Network Authentication

Now we consider authentication in the network point of view.

When we are building a network based system. We will have some building blocks that will be used over and over again. There are three that we will talk about:

1) Cryptographic hash functions

An example of this is SHA1, which takes a message and outputs a 160-bit number, which is a hash number. Knowing the 160-bit number doesn't help you computer the message feasibly. However, SHA1 has design flaws, which is why SHA2 is introduced.

2) Symmetric Encryption

An example is the Triple-DES (Data Encryption Standard), where we encrypt stuff threeways.

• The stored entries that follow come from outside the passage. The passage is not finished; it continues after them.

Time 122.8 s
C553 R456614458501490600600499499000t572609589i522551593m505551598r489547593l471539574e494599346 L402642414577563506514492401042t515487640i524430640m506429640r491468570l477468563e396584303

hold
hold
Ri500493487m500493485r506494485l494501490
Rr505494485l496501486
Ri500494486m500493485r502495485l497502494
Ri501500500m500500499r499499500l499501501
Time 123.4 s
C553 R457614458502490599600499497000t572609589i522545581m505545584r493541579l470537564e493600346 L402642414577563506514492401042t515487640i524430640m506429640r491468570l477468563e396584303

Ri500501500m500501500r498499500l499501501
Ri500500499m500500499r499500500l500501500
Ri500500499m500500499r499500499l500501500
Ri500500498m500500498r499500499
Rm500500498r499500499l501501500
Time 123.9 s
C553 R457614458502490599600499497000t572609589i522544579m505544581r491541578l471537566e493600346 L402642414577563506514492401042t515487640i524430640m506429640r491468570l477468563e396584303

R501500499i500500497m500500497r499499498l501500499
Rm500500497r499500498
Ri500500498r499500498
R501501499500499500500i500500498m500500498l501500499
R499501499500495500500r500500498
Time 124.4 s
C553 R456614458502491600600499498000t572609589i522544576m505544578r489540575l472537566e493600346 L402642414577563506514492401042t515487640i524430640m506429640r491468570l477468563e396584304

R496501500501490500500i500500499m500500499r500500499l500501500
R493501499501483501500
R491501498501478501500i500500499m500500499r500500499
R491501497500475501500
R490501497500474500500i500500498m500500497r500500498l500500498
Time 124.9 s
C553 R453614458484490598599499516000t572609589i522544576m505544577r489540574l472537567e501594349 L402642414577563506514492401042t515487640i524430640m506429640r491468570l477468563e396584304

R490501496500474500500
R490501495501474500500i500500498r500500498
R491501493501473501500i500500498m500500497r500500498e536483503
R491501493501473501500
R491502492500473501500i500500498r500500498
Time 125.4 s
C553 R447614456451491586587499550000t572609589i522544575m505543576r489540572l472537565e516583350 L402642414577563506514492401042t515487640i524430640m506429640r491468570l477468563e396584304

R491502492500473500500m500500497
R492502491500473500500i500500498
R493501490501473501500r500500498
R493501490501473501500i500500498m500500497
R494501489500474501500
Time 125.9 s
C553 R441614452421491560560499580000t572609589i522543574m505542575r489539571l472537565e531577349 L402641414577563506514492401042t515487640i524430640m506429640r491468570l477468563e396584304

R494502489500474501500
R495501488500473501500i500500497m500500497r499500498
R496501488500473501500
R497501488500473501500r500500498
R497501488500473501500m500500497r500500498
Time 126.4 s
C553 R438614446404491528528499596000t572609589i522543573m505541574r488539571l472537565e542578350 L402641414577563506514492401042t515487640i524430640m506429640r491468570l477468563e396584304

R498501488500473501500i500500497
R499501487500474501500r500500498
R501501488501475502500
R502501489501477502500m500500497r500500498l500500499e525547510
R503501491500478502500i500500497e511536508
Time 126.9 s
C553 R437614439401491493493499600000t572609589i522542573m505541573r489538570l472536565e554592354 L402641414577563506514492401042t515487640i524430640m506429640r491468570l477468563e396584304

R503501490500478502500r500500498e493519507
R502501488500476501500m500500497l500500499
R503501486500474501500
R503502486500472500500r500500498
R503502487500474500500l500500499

The sender and receiver share a secret key K. Given a message M, and a key K, it is easy to get the encrypted version of the message {M}^K. If given {M}^K, and the key K, it is also easy to get the message M. However, if we only have {M}^K, it should be very hard to get M or K.

Symmetric Encryption tends to be relatively fast. However, it suffers from the bootstrapping problems of getting the key into both the sender and receiver.

3) Asymmetric Encryption

An examples is RSA which is relatively slow, but with asymmetric encryption.

Here the sender and receiver don't have the same key. There is a public key P and private key K. Suppose we have a message M, and the public key P, it is easy to compute {M}^P. Suppose we have {M}^P, and the private key K, it is easy to compute M. We also assume that if we have {M}^P and P, M and K are very hard to compute. Guessing K from P should also be hard.

Since making these functions is another topic of its own, we will just assume we have these functions available.

Some examples:

Say we have sender Alice, and recipient Bob,

A sends to B: {I am Alice}^K, where K is a private key known only to A and B.

When B receives the message, he is confident that A is Alice because they are the only people knowing K, so B sends a reply to A: {OK.}^K

Suppose later B gets another message from the same IP address A later, there is no guarantee that the message is not spoofed (since the sender fills in the return address and port in the packets ourselves). So now, we have to complicate the protocol.

An idea to solve this is a nonce - Random integer: e.g.
A sends to B: {I am Alice}^K
B sends to A: {nonce}^K
A sends to B: {nonce+1 Transfer money to bank account 1234}^K, here, in order to decrypt nonce, you will need K. Therefore the test of the message must have been from Alice.

Bob will later arrange nonce to time out to avoid replication of packets.

A standard way to do this is the HMAC (Hashed message authentication code). In HMAC, we assume a shared key K. We compute nonce with the following:

SHA1(K xor pad1) o SHA1(K xor pad2) o message ("o" = concatenate)

where the pads are numbers specified.

When we send the message we send M o HMAC(K,M). HMAC is hard to reproduce, since you will need to know K. The problem with this is the two parties need to have a shared secret keys.

What if shared secrets are hard to maintain?

A solution is, we could start with the public key system as follows:

the recipient publishes P. (a slow process)
sender creates a nonce K, encryptes it with P, sends it to the recipient
the recipient decrypts it with his private key, and the two parties negotiate a private key K'.
use K' for the rest of the session (HMAC(K',M)). Note that this is used in SSH, but K' is refreshed periodically.